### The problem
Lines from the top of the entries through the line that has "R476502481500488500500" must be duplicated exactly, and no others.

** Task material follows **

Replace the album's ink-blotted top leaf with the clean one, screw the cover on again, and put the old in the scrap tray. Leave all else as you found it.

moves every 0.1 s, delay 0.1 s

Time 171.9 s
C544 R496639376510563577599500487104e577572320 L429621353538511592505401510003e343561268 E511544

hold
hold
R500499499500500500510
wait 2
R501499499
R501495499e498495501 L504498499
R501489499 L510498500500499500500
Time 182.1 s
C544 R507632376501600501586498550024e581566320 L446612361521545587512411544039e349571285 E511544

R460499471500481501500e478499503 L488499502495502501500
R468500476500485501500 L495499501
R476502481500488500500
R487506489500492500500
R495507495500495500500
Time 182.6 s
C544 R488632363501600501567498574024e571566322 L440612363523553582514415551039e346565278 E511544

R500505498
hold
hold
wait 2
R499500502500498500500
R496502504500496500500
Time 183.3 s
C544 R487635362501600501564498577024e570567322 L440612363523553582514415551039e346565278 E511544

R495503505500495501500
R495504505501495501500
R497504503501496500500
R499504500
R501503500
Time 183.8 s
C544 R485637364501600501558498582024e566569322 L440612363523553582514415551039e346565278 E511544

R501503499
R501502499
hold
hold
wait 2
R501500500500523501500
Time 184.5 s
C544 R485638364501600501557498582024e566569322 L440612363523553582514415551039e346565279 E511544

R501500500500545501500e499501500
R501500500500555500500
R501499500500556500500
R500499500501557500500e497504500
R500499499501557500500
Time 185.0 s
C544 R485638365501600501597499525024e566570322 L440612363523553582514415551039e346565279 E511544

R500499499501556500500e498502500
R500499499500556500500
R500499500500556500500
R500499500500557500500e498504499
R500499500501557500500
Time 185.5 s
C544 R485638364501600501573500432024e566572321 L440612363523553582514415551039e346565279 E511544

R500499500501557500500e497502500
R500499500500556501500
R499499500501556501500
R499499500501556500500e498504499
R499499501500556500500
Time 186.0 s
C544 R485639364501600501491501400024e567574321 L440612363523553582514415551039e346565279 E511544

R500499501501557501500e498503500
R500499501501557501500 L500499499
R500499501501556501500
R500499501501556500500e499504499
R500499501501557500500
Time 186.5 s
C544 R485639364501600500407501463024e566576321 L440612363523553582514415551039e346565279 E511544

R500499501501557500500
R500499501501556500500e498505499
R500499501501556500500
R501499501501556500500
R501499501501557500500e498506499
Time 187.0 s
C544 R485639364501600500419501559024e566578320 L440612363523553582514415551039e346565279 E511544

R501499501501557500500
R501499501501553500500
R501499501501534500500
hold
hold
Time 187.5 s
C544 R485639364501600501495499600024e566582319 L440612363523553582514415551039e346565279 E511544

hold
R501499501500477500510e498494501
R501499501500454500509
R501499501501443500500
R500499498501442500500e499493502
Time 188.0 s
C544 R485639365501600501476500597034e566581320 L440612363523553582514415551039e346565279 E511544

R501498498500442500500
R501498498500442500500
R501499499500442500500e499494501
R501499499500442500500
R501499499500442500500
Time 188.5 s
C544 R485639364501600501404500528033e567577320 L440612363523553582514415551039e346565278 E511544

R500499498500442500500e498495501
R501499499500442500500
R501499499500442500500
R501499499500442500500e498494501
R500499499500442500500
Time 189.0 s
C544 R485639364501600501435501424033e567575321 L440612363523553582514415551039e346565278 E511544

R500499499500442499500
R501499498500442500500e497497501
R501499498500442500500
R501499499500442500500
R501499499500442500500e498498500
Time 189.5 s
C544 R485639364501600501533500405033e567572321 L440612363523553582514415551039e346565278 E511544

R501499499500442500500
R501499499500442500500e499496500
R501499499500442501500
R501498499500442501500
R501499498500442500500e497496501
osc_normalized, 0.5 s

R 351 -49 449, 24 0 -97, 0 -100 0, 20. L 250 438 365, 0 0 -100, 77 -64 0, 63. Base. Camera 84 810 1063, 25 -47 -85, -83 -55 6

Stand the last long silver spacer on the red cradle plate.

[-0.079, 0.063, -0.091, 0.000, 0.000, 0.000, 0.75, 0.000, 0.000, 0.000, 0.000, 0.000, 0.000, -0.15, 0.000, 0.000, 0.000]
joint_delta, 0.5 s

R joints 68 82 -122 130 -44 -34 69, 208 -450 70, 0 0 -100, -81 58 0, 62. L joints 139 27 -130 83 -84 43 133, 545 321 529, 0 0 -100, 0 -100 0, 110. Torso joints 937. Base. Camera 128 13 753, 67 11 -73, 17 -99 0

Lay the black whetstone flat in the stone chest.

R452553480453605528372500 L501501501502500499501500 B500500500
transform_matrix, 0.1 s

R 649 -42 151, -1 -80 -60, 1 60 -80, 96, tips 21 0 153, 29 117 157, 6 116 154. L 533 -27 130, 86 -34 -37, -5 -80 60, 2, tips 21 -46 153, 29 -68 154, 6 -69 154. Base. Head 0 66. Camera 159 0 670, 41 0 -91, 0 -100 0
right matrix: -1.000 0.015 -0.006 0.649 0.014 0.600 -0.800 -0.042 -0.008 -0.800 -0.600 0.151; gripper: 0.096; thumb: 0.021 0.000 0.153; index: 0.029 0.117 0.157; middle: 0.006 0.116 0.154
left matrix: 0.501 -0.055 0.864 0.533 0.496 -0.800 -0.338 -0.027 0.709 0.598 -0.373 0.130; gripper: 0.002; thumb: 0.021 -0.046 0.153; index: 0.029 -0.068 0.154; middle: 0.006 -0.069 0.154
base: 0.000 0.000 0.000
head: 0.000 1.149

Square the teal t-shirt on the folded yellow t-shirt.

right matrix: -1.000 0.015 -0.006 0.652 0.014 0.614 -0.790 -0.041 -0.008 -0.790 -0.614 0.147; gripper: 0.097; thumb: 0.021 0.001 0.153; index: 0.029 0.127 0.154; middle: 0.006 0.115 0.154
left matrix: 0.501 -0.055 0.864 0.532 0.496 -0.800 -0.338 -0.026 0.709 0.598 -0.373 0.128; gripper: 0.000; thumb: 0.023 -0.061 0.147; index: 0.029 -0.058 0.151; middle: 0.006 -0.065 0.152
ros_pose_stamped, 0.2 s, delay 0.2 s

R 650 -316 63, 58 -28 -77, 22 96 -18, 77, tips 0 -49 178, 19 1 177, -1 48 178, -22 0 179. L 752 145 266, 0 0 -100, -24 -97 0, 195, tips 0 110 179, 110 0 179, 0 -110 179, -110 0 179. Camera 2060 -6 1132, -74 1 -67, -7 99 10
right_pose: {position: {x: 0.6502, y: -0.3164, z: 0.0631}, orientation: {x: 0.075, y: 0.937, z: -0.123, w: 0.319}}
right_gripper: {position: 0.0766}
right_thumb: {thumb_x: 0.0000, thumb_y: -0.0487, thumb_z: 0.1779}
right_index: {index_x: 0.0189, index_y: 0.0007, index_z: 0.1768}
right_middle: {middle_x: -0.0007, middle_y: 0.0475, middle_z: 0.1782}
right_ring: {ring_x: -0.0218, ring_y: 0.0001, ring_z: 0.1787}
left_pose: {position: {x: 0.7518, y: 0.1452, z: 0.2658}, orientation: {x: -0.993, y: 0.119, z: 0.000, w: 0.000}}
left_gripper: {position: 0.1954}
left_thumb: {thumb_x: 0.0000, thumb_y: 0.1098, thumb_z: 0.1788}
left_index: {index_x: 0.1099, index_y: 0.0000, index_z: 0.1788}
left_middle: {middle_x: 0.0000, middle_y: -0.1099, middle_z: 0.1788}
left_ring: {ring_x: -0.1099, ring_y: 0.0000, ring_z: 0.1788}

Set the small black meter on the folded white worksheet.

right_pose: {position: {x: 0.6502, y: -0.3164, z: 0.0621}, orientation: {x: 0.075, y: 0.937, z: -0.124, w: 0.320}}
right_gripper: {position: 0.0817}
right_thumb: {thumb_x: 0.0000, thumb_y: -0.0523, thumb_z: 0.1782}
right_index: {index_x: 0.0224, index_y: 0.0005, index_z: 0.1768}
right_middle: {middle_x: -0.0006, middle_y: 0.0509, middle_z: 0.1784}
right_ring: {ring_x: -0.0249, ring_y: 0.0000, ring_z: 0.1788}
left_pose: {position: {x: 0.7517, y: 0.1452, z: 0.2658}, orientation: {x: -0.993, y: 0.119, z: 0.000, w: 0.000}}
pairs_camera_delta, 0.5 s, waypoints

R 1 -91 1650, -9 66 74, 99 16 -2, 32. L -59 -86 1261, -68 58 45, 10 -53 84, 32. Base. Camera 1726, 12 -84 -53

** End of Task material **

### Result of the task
Replace the album's ink-blotted top leaf with the clean one, screw the cover on again, and put the old in the scrap tray. Leave all else as you found it.

moves every 0.1 s, delay 0.1 s

Time 171.9 s
C544 R496639376510563577599500487104e577572320 L429621353538511592505401510003e343561268 E511544

hold
hold
R500499499500500500510
wait 2
R501499499
R501495499e498495501 L504498499
R501489499 L510498500500499500500
Time 182.1 s
C544 R507632376501600501586498550024e581566320 L446612361521545587512411544039e349571285 E511544

R460499471500481501500e478499503 L488499502495502501500
R468500476500485501500 L495499501
R476502481500488500500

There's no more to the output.